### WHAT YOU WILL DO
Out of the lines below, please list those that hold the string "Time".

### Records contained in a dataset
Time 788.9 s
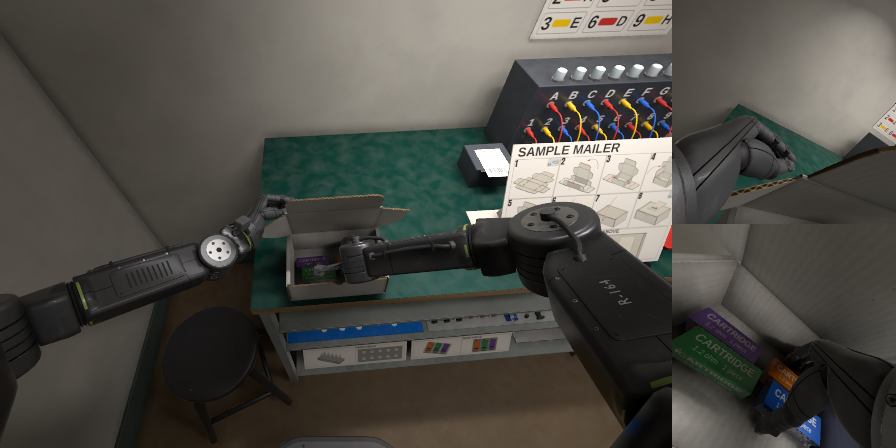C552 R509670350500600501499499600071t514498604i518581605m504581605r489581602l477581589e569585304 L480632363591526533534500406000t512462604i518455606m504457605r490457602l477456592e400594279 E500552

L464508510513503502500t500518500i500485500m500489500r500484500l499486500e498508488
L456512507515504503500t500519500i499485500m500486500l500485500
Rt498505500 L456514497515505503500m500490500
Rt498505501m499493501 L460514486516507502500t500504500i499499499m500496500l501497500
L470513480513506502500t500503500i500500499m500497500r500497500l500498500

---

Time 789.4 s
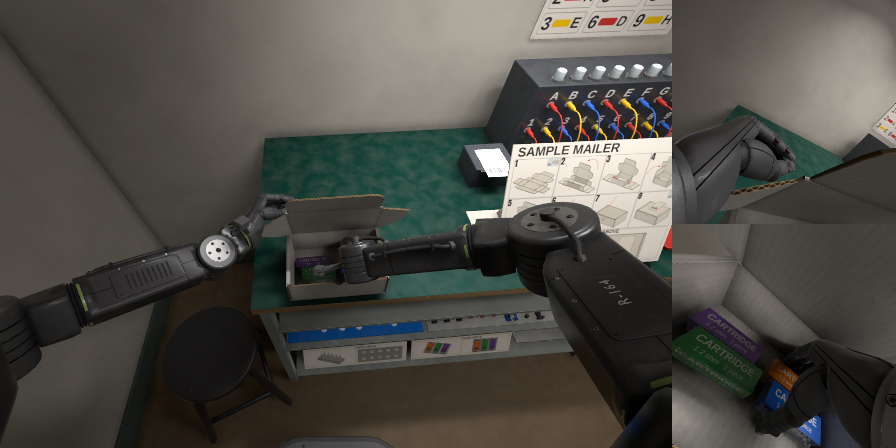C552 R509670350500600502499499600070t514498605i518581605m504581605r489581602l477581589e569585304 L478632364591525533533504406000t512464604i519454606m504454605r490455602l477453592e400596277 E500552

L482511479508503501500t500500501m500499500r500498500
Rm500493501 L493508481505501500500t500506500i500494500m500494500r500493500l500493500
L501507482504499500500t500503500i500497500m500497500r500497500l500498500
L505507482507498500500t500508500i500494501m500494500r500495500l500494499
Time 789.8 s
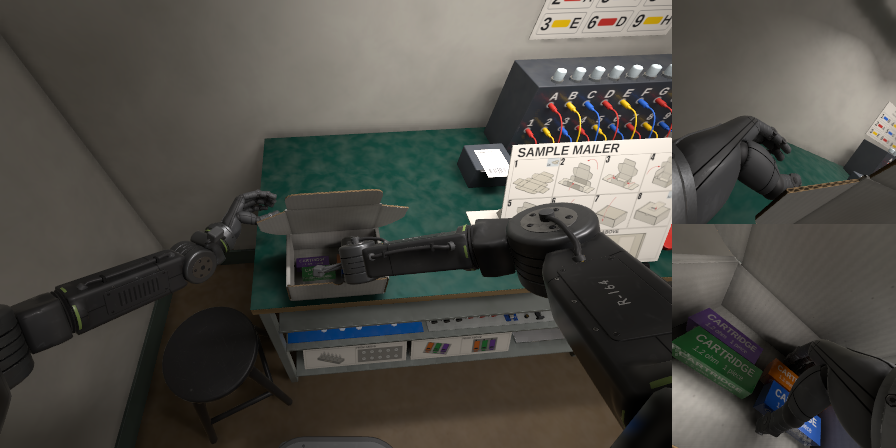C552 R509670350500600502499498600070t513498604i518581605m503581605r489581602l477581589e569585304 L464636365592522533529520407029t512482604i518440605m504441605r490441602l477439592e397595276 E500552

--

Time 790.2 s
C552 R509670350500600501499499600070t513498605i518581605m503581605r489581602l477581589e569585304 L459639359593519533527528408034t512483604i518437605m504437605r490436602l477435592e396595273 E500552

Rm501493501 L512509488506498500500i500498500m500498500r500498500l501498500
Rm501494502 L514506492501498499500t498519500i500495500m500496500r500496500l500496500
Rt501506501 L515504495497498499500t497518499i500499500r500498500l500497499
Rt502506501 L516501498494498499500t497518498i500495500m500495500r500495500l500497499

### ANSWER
Time 788.9 s
Time 789.4 s
Time 789.8 s
Time 790.2 s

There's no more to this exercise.